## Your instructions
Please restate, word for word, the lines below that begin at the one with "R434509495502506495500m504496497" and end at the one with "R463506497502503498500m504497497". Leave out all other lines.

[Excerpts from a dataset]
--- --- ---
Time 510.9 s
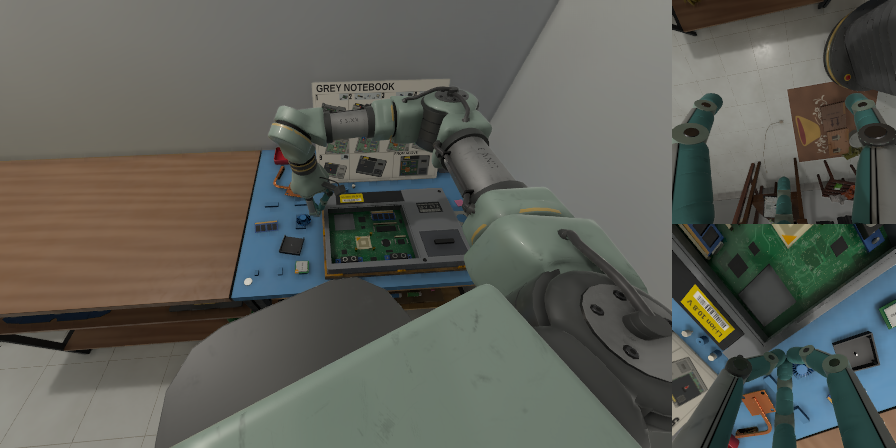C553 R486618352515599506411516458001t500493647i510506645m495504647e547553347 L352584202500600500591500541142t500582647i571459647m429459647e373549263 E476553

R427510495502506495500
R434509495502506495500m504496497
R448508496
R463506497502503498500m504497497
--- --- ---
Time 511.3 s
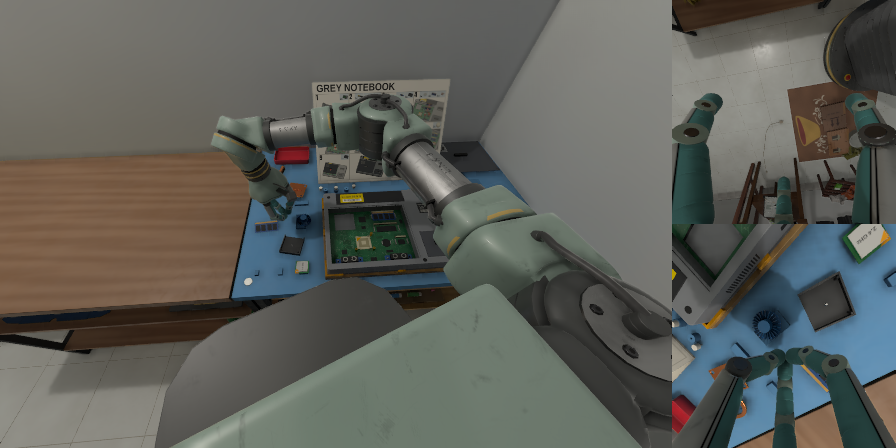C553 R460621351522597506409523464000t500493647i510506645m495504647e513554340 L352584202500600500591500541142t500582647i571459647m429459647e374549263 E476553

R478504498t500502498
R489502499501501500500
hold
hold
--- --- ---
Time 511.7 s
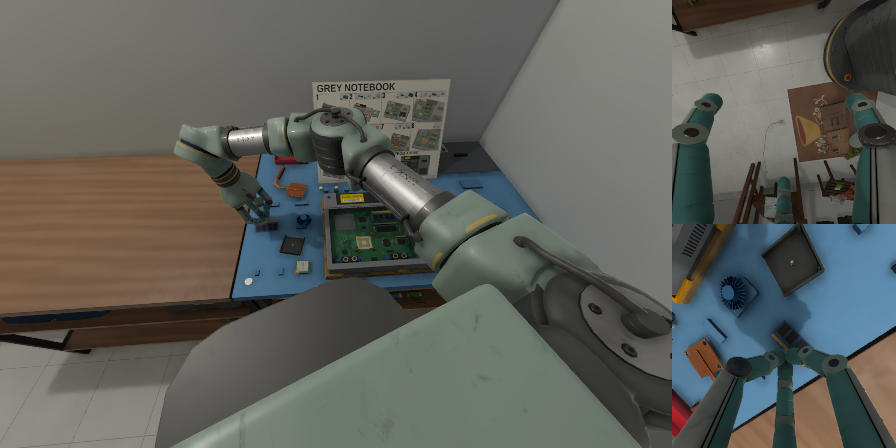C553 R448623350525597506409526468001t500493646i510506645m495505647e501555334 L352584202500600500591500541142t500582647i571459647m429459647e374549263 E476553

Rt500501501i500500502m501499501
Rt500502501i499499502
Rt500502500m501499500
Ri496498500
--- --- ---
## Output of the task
R434509495502506495500m504496497
R448508496
R463506497502503498500m504497497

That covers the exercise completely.